McKinsey puts data processing as the second easy category of tasks (the easiest one being predicable physical tasks) to be replaced by automation: http://www.mckinsey.com/business-functions/digital-mckinsey/our-insights/where-machines-could-replace-humans-and-where-they-cant-yet

Perhaps the hard part about data science is actually explaining the conclusions and fallacies that may be pulled out of the data.

For example, here on these forums, it is common for posters to assume that a college’s admission rate is the main indicator of its admission selectivity, but that assumption fails to account for the different strength or weakness of the applicant pools to different colleges.

Another common fallacy is the assumption of inherent racial qualities of Asian students being over-represented in colleges, even though the selection of recent Asian immigrants for skilled workers and PhD students (i.e. high educational attainment already) is the likely reason (since high educational attainment tends to transmit strongly across generations, whether you see it as nature or nurture or both).
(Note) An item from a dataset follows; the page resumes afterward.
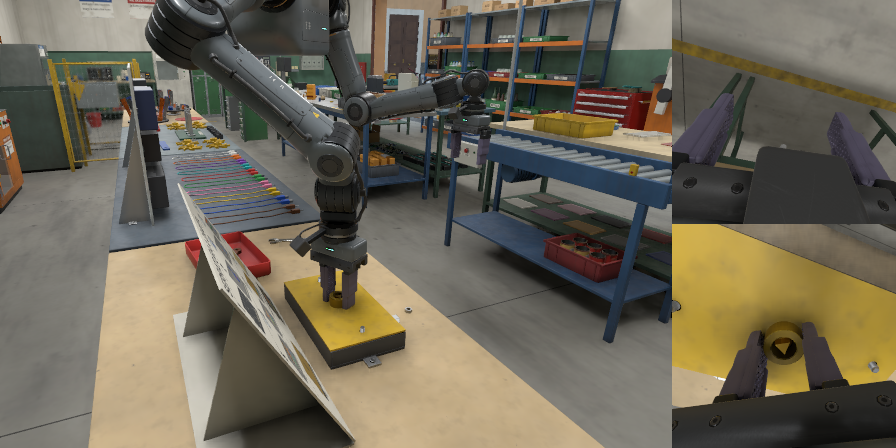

Haven’t read the whole thread, but I always like threads about data science. :slight_smile:

My eldest graduated from MIT in 2016 with a math degree. He was trying for the math/CS degree, but didn’t quite get there. However, he self-taught various data science languages, and indeed works as a data scientist. He’s always loved, loved, loved statistics and data. I pegged him to be a sports statistician (and who knows, he might become one some day). I think the niche languages (and probably it’s been mentioned upthread) are r, ruby, python, and one other that I’m forgetting. He is considering a PhD in Machine Learning or Stats, but is doing very well with just his BS for the moment.

I can’t imagine someone like him being replaced by a machine, but who knows what the future will bring.

SAS, maybe.

I don’t think that’s going to happen anytime soon. Data science is not systems administration.

Back in the late 80s-early 90s, there was a lot of talk about how AI was going to wipe out software jobs, but if anything, AI is creating more software jobs.

My oldest son is about to graduate from a state school with a degree in Business Administration concentration in data analytics. He has had no problem getting internships and job offers. UPS offered him a job.

He is not a data scientist, but says you really need coding skills python and sql and to be able to work with Tableau and Excell even in the marketing application jobs… Lots of mixed applications for data analyst jobs -some are more marketing related creating data based marketing plans-some more data coding related. He seemed to indicate there are different directions you can take this field in.??

I don’t understand any of it- but everyone one in his major found multiple decent paying jobs.

SAS is an analytics software, not a programming language.

Well so is R. Or they both can be programming languages or analytics software, one is open source and one is proprietary.

SAS is a language that must be programmed. SAS is trying to stay current/relevant by adding analytics packages, but R and Python rule Data Science. Hadoop/Spark is also important in the field.

http://data.berkeley.edu/education/faqs

Here are the likely requirements for the major and minor.

Scala?

Here is the latest news on the new Data Science major.

https://data.berkeley.edu/education/faqs

This is flavor of the month. I work in a somewhat related area, and my specialty experienced a similar curve. Some publication announces that it’s the best/hottest/etc. job, half of the schools in the country rush in to create a major or a master’s program, the market is over saturated with people whose diploma says X. And by that time there are enough software packages and/or customized setups within companies requiring minimal maintenance and just a handful of people to keep it going. The key to succeeding in an area like this is to be there first, before itofficially becomes hot, and having solid foundation in math to be able to learn it on your own. So, no to a degree in data science, yes - to math/ applied math/ statistics/ economics with a good grasp of computer programming.